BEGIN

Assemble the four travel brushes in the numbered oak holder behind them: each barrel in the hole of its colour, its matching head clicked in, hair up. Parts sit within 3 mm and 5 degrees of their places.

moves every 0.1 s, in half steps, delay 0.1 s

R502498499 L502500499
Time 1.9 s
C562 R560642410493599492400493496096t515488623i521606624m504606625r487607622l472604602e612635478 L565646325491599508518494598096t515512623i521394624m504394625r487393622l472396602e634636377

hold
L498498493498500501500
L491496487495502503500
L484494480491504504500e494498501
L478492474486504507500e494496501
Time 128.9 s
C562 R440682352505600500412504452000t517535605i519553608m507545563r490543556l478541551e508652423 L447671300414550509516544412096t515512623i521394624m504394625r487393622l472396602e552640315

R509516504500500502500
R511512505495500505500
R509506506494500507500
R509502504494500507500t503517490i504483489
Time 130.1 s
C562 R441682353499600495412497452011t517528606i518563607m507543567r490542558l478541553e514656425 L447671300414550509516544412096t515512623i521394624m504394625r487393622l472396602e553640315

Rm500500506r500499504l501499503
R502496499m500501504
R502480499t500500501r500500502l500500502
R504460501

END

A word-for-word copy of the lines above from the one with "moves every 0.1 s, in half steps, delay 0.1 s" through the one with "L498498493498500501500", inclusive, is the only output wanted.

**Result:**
moves every 0.1 s, in half steps, delay 0.1 s

R502498499 L502500499
Time 1.9 s
C562 R560642410493599492400493496096t515488623i521606624m504606625r487607622l472604602e612635478 L565646325491599508518494598096t515512623i521394624m504394625r487393622l472396602e634636377

hold
L498498493498500501500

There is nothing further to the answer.